Home » Hardware
Category Archives: Hardware
The Future of Synchronization on Multicores: The Multicore Transformation
Maurice Herlihy in Ubiquity, September 2014.
I’m going to round out the week with a much lighter read. Despite this, it has some useful observations that underlie some of the other papers that I’ve been discussing.
The editor’s introduction to this piece really does a good job of summing up the problem:
Synchronization bugs such as data races and deadlocks make every programmer cringe — traditional locks only provide a partial solution, while high-contention locks can easily degrade performance. Maurice Herlihy proposes replacing locks with transactions. He discusses adapting the well-established concept of data base transactions to multicore systems and shared main memory.

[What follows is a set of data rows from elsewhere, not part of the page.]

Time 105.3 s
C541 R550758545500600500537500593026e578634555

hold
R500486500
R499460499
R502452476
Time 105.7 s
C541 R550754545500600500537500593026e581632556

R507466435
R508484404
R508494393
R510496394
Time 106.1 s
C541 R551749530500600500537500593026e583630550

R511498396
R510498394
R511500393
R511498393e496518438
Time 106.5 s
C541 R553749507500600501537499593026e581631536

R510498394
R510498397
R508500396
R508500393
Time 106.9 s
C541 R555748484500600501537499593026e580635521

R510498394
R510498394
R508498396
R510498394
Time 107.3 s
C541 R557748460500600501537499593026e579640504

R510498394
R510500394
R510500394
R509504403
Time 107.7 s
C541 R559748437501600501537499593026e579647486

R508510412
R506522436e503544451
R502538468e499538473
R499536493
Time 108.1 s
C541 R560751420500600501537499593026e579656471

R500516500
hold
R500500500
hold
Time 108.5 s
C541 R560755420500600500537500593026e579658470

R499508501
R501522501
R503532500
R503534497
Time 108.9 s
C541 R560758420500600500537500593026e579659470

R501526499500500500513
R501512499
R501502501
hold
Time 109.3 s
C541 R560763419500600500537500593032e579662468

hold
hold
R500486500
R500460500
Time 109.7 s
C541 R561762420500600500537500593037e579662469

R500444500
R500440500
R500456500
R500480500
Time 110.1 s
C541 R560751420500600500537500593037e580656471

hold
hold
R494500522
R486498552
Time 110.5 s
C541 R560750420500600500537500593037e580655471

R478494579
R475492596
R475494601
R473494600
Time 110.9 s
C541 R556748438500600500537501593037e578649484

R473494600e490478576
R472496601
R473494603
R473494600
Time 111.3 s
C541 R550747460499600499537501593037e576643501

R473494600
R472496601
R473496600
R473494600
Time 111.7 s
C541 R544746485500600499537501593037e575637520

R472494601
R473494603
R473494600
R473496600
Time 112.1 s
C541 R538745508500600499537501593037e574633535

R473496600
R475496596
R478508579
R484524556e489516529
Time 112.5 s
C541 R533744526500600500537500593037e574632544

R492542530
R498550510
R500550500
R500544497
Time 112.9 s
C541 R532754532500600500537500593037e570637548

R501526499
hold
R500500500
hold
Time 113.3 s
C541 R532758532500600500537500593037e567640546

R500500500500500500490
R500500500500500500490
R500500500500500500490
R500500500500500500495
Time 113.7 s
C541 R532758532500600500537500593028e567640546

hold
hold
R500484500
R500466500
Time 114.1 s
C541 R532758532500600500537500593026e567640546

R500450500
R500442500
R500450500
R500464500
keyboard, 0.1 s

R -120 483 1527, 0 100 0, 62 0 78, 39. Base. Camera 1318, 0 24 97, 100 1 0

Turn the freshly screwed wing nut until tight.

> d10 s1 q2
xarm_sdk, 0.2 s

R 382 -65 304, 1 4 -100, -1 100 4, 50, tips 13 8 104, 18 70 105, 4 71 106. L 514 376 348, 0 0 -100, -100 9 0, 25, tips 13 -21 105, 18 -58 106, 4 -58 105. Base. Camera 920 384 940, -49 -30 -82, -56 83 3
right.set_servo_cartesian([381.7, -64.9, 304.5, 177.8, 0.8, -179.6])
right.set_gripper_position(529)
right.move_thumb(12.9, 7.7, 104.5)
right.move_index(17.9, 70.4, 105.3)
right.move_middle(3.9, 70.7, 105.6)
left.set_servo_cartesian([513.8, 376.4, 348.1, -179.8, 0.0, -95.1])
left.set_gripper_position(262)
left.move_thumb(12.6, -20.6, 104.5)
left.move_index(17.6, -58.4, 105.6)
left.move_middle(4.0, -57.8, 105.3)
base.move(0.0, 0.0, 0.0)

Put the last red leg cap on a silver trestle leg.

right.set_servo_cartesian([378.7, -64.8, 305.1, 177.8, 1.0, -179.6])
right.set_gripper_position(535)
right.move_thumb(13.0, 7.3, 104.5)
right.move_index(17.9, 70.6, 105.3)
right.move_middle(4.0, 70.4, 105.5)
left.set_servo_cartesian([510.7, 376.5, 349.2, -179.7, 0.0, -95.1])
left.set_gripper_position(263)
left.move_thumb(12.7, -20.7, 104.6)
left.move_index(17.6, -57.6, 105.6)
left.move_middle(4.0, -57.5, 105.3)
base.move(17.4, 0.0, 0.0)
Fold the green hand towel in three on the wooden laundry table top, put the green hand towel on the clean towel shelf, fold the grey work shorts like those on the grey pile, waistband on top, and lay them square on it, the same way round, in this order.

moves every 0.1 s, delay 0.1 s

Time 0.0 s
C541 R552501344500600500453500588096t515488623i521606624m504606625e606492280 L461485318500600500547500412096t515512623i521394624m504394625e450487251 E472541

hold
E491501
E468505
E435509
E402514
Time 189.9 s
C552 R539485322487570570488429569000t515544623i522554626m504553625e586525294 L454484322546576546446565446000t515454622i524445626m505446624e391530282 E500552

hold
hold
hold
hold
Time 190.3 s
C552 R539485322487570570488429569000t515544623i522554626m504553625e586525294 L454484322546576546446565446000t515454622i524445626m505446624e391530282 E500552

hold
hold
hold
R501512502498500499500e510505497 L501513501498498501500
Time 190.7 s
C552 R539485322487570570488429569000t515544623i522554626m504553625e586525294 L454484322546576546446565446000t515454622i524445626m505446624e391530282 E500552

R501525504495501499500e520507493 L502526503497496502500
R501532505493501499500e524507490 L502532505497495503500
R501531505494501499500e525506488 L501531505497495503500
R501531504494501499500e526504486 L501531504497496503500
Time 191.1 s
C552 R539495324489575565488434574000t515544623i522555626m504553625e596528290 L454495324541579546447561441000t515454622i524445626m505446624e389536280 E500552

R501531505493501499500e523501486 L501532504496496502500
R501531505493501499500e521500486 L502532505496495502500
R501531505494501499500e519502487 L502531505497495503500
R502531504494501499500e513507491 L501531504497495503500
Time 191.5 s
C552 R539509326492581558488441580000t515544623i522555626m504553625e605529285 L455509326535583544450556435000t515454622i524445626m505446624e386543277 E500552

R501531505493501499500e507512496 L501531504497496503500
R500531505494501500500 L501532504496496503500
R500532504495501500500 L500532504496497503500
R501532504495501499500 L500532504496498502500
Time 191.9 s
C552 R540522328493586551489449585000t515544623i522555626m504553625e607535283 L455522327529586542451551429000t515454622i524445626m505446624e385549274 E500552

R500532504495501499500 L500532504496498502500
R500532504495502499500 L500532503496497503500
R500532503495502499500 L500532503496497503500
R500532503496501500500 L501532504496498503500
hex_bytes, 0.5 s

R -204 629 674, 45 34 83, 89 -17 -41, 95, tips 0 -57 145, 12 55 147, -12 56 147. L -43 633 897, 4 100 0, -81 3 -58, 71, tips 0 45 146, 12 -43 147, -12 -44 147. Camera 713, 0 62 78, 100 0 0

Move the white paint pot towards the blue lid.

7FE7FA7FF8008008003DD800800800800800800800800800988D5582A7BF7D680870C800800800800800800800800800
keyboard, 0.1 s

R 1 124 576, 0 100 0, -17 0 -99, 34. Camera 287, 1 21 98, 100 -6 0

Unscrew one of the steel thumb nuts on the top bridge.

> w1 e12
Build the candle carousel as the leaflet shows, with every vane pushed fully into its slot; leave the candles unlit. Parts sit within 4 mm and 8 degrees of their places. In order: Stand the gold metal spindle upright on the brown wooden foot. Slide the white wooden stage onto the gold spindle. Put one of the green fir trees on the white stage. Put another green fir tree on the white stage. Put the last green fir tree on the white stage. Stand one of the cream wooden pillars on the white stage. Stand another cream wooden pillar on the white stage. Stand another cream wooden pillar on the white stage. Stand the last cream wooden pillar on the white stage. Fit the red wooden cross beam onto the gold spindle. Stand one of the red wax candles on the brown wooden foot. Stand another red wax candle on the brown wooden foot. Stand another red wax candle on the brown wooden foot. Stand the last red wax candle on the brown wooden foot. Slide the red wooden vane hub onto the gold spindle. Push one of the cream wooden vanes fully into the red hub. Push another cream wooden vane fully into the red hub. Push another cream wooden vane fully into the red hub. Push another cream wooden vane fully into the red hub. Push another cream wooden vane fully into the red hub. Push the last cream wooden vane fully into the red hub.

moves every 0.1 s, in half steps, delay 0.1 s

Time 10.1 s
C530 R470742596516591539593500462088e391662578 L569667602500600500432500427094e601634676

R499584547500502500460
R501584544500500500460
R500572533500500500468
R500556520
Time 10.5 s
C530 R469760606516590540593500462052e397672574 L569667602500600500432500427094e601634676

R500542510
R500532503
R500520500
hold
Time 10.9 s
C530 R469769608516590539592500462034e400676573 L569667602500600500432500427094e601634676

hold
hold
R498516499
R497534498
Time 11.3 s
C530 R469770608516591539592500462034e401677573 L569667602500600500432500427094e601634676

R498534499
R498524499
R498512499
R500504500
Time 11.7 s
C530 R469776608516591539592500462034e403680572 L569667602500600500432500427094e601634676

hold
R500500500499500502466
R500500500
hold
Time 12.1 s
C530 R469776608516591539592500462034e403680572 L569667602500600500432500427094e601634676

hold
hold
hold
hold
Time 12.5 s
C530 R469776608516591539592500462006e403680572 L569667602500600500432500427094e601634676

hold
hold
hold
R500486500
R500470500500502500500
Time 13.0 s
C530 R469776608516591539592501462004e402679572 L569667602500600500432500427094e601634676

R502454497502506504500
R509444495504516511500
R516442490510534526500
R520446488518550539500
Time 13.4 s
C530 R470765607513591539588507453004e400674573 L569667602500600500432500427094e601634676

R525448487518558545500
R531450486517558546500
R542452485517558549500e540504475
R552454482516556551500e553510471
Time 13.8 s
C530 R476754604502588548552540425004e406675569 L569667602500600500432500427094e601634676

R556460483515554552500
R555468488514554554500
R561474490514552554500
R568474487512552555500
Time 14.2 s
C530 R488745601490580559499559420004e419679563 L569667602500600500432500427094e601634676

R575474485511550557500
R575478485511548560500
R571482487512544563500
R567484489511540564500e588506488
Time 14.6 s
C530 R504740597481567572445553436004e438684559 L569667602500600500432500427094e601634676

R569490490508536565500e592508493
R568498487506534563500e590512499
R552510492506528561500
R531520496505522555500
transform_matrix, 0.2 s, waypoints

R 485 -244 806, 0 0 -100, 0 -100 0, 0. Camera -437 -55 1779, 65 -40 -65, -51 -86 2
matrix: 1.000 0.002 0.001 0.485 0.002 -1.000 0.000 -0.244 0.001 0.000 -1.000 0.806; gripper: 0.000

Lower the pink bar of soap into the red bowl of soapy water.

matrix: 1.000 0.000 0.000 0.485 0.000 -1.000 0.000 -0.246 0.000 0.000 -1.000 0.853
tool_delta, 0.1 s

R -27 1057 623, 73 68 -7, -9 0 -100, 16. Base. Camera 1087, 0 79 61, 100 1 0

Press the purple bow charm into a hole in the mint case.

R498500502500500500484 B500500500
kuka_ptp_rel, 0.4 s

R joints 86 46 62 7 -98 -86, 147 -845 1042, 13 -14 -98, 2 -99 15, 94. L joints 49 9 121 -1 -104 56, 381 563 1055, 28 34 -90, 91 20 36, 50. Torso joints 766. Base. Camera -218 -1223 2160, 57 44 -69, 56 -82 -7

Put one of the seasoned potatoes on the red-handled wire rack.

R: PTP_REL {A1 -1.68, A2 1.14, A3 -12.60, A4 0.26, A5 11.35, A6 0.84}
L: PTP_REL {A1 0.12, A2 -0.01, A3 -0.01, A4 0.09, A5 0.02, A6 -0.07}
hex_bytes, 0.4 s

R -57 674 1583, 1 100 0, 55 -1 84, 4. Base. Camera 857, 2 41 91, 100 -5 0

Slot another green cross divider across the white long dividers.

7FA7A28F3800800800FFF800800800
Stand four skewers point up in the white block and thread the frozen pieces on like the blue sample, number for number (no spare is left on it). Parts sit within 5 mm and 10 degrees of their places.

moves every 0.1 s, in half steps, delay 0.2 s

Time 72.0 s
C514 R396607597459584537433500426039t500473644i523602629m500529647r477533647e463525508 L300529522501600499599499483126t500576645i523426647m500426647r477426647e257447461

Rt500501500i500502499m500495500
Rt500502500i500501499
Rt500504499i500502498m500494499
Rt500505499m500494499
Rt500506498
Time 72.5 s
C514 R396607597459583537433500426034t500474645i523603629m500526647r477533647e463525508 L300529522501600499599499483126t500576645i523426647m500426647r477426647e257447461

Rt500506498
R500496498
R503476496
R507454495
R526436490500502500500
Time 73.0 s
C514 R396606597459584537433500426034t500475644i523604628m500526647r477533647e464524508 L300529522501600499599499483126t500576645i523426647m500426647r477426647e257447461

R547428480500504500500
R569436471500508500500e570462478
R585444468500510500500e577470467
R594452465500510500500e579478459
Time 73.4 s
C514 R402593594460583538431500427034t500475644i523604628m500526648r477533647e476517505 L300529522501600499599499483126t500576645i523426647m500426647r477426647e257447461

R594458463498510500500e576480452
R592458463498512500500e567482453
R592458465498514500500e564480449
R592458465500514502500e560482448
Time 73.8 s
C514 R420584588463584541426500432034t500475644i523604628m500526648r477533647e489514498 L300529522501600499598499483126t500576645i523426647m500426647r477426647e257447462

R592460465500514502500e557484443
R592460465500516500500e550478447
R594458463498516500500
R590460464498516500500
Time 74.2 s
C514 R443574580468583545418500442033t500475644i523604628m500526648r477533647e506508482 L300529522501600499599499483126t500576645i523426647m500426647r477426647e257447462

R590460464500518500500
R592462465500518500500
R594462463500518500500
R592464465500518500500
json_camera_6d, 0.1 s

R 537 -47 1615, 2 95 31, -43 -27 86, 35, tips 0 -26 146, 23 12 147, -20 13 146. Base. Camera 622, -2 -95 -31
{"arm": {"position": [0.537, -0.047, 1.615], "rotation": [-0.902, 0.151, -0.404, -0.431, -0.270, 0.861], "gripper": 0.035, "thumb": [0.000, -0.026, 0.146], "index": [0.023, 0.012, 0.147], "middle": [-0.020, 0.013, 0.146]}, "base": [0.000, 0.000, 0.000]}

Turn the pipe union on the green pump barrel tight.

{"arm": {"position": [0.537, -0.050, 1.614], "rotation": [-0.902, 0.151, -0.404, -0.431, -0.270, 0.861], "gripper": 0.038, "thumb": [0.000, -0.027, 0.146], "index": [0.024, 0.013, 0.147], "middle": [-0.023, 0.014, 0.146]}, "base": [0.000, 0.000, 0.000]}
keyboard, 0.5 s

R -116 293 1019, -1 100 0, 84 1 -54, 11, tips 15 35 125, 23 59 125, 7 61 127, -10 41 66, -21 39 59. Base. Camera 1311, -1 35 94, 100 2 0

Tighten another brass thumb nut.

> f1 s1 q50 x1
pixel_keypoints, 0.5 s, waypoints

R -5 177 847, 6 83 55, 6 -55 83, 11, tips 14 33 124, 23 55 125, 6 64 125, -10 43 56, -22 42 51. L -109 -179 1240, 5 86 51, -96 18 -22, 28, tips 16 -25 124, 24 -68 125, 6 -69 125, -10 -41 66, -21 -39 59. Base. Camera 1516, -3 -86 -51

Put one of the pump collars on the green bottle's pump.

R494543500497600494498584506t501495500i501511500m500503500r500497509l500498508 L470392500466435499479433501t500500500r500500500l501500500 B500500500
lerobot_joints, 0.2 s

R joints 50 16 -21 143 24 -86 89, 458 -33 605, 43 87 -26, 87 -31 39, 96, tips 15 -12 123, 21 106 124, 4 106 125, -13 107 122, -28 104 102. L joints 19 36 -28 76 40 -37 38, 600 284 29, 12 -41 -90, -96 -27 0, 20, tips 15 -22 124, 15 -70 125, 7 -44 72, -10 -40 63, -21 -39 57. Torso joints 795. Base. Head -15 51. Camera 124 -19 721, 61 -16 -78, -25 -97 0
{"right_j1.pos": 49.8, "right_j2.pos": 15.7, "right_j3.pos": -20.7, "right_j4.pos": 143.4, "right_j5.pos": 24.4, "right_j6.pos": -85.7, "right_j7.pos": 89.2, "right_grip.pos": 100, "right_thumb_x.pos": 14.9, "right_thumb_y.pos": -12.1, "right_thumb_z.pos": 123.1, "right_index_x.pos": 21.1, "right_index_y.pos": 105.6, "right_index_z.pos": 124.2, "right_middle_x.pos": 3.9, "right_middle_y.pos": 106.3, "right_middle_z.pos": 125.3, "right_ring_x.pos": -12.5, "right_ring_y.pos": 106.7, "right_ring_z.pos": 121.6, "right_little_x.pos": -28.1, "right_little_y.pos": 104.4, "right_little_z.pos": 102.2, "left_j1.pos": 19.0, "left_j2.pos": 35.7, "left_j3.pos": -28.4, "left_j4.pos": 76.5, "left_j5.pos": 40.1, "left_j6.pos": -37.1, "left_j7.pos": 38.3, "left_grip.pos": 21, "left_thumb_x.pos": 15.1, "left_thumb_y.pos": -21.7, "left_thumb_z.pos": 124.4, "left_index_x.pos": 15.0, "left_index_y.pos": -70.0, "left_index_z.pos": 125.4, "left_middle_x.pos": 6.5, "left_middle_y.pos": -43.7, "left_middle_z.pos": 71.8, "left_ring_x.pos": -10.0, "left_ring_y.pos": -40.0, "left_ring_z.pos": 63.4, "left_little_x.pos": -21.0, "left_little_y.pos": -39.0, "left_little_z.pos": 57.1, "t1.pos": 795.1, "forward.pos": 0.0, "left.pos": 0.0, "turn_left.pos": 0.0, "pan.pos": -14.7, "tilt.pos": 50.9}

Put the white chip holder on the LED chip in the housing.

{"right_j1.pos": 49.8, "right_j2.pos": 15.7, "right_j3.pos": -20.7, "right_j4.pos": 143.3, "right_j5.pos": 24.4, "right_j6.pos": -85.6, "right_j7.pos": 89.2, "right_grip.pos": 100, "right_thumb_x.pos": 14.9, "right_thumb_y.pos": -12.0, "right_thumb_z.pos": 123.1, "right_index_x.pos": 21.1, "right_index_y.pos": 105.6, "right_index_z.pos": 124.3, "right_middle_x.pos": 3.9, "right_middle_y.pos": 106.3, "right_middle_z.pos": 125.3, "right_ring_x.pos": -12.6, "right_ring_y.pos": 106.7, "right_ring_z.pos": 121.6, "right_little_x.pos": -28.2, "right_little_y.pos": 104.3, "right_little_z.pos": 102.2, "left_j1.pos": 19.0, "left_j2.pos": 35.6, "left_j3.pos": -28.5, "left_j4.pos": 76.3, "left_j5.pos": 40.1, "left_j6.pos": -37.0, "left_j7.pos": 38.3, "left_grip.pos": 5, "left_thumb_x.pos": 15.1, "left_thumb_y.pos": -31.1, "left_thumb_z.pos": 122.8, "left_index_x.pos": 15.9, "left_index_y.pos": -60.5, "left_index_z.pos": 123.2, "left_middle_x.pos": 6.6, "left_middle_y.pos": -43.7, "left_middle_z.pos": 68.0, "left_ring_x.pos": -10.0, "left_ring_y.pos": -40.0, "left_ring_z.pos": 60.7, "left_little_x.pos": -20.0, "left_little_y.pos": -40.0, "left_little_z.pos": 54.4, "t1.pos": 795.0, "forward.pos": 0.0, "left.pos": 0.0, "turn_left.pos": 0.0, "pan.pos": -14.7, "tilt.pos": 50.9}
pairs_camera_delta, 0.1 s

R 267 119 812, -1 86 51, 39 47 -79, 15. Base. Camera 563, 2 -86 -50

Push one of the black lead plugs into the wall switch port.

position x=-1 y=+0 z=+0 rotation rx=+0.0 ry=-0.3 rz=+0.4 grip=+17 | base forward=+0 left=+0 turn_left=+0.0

The author points out: “Coarse-grained locks … generally do not scale: Threads block one another even when they do not really interfere, and the lock itself becomes a source of contention.” I have personally experienced this and moved on to the next solution, which has its own separate problems: “Fine-grained locks can mitigate these scalability problems, but they are difficult to use effectively and correctly.”
When I have taught about locking in the past, I’ve often approached it from the debugging perspective: fine-grained locks create deadlocks, which can be almost impossible to debug without instrumentation. In operating systems, we prevent deadlocks by defining a lock hierarchy. The order in which locks can be acquired forms a graph. To prevent deadlocks, we require that the graph be acyclic. That sounds simple and for simple code bases, it is. However, in the real world where we introduce such fine-grained locks, the code base is seldom simple and we end up finding complex situations, such as re-entrant behavior, where the cycles appear. Cycles can be introduced because we have multiple discreet components, each doing something logical, that creates a lock cycle unwittingly.
The author also points out another problem with locks that is important in real systems: “Locks inhibit concurrency because they must be used conservatively: a thread must acquire a lock whenever there is a possibility of synchronization conflict, even if such conflict is actually rare.” A common maxim in systems programming is to optimize the common case. Locks do the opposite: they burden the common case with logic that is normally not useful.
The author also points out that our lock mechanisms do not compose well: when we need to construct consistent higher level logic from lower level locked primitives, we have no simple way to interlock them unless they expose their own locking state. I have built such systems and the complexity of verifying state after you acquire each lock and unwinding when the state has changed is challenging to explain and conceptualize.
This is so complicated that in many cases concurrency is handled within the tools themselves in order to insulate the programmer from that complexity. It may be done by isolating the data structures – single threaded data structures don’t need locks – so you can use isolation and message passing. It can be done in a transactional manner, in which the locking details are handled by the tools and lock issues cause the transaction to roll back (abort), leaving the application programmer to restart again (or the tools to attempt to handle it gracefully).
One such way to achieve this is to implement transactional memory: a series of operations that are performed sequentially and once the operation is done, the outcome is determined: the transaction either becomes visible (it is committed) or it fails (it is aborted) and no changes are made. General transaction systems can be quite complicated: this is a common database approach.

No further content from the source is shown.